Une autre proposition avancée par le Gouvernement et la CRE était l’introduction d’un prix » corridor » avec un prix compris entre 42 et 48 €/MWh. Cependant, à l’heure actuelle, il semble que la discussion sur le prix ARENH se situe au-dessus de ces prix, la CRE recommandant 48 €/MWh et EDF 53 €/MWh. Les négociations sont très dures et l’opinion publique pense que le prochain changement aura lieu lors des prochaines élections présidentielles en 2022.
Quelle est la place de ce mécanisme dans le processus de transition énergétique?
Si l’on admet que l’énergie nucléaire est un élément fondamental de la transition énergétique, ce retard dans la prise de décision de la réforme du mécanisme ARENH affecte directement les projets de transition énergétique en France compte tenu de l’instabilité financière qui pèse sur les projets de financement de nouveaux réacteurs et de maintenance des réacteurs existants.
La renégociation de ce mécanisme complexe nécessite non seulement l’approbation de Paris, mais aussi celle de Bruxelles. Dans cette logique, de nombreux efforts et des débats tendus ont déjà lieu entre la France et la Commission européenne.

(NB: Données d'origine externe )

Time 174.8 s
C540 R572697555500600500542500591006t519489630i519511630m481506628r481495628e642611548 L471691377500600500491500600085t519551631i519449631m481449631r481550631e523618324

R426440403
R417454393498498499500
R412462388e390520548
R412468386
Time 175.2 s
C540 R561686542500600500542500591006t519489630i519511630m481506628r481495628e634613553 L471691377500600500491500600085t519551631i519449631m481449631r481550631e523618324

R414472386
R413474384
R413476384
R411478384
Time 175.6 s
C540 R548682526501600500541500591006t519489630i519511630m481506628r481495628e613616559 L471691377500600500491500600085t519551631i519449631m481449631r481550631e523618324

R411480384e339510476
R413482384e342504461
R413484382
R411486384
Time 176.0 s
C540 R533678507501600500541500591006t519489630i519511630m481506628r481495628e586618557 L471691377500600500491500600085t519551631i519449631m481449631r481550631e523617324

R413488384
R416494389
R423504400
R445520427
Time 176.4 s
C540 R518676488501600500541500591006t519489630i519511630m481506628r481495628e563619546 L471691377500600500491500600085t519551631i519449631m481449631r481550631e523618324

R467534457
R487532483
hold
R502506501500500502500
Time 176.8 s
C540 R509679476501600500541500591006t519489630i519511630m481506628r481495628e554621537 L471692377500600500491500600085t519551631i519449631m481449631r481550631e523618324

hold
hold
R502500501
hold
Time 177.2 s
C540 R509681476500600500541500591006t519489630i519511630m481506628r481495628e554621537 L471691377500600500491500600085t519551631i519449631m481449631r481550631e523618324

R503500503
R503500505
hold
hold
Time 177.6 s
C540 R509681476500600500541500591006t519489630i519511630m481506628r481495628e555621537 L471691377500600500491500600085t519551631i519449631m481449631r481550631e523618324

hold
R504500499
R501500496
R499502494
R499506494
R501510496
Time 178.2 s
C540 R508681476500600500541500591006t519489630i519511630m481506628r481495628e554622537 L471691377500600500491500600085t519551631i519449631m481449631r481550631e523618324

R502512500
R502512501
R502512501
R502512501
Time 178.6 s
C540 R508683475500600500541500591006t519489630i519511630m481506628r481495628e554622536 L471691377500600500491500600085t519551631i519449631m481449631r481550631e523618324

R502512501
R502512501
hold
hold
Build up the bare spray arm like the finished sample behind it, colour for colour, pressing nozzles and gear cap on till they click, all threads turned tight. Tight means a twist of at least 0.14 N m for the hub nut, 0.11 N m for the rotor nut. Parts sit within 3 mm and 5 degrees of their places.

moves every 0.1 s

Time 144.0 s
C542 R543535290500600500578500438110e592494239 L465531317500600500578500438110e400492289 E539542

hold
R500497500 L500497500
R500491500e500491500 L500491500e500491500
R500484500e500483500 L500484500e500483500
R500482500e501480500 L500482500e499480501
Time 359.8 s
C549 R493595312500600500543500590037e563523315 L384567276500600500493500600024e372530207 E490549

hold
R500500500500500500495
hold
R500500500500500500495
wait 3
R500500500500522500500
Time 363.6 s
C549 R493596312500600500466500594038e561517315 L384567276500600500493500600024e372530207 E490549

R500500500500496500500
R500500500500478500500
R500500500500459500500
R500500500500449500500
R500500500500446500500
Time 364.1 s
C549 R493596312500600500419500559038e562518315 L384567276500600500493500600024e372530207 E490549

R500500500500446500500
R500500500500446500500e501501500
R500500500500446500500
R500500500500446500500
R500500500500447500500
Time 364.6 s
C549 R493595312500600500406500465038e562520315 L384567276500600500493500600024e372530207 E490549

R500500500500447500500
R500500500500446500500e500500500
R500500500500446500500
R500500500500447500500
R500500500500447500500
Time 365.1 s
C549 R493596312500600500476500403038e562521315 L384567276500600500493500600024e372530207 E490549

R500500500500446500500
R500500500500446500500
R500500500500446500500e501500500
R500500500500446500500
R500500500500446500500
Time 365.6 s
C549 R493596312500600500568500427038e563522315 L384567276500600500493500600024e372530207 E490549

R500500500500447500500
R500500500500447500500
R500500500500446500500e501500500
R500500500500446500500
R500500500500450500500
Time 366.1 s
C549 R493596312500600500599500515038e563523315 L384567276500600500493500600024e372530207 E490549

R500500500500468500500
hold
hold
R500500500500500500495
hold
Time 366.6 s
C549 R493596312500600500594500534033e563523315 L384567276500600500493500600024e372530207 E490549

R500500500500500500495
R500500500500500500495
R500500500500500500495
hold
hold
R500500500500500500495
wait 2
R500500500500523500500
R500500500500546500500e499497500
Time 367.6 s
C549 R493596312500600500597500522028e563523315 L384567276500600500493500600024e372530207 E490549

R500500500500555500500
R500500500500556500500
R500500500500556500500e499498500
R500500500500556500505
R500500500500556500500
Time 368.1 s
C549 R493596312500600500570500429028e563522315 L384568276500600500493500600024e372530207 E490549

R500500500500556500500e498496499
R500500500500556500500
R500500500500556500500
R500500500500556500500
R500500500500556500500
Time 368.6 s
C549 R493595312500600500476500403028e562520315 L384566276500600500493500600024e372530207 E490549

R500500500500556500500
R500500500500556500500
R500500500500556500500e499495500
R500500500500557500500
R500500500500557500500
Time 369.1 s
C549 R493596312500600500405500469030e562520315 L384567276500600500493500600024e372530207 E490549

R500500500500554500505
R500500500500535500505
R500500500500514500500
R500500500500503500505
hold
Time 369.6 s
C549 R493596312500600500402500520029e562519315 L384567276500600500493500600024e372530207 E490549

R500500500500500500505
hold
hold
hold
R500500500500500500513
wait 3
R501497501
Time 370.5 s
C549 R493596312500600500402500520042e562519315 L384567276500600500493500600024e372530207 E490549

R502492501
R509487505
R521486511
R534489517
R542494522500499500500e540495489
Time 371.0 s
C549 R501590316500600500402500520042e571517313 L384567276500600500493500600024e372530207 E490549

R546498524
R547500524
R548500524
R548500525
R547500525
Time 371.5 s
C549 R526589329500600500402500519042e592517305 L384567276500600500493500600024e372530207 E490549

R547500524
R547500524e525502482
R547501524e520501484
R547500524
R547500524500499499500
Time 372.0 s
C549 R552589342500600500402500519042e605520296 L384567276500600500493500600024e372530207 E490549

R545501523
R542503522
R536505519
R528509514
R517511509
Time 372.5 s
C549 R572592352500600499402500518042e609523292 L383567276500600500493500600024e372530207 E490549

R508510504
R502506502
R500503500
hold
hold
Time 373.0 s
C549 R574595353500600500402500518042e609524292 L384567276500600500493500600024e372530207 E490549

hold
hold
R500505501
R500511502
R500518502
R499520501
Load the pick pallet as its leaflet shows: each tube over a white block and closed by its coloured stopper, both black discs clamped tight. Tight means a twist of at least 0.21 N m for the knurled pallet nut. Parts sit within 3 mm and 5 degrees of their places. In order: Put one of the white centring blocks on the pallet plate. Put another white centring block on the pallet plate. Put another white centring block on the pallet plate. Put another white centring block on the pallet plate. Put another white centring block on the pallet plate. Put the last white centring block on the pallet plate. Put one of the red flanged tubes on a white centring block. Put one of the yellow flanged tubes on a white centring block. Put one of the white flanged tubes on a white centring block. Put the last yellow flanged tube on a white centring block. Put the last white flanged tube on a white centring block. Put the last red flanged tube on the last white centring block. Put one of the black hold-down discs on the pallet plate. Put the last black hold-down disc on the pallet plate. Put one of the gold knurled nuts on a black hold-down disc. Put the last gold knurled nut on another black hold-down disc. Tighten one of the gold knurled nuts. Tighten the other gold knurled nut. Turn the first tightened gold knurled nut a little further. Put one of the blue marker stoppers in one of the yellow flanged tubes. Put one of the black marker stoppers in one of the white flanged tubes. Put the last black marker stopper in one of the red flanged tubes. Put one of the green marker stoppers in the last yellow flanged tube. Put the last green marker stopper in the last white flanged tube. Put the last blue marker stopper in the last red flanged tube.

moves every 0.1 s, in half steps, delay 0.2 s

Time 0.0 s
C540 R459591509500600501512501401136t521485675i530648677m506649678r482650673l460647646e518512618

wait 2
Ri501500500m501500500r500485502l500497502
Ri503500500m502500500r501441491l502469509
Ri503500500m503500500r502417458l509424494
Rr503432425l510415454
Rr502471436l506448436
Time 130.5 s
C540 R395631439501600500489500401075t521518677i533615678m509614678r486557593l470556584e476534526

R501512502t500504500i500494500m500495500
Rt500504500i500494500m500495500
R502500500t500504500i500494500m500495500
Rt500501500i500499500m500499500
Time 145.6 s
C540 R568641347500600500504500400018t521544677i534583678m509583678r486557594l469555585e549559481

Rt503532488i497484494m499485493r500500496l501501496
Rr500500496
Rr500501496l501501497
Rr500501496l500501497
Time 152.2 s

EDF prépare le projet « Hercule » dans le but d’obtenir une meilleure rémunération de l’électricité produite par les centrales nucléaires françaises. EDF est actuellement très endettée et doit investir massivement pour prolonger la durée de vie de son parc nucléaire et développer en même temps les énergies renouvelables pour rattraper ses concurrents. « Hercule » entraînerait une scission du groupe en trois entités : une entreprise publique (EDF blue) qui serait chargée des centrales nucléaires et du réseau de transport. Un autre (EDF green) qui regrouperait les activités commerciales, la distribution d’électricité et les énergies renouvelables. Elle serait cotée en bourse, ce qui lui permettrait d’attirer des investisseurs pour développer l’énergie éolienne et solaire. Une troisième entité publique (EDF azur) pourrait être chargée des barrages hydroélectriques. Les négociations avec la Commission européenne sont toujours en cours pour définir les contours de ce spin-off.
La question du mécanisme ARENH n’est donc pas seulement économique, elle est politique et concerne l’avenir de la transition énergétique en France.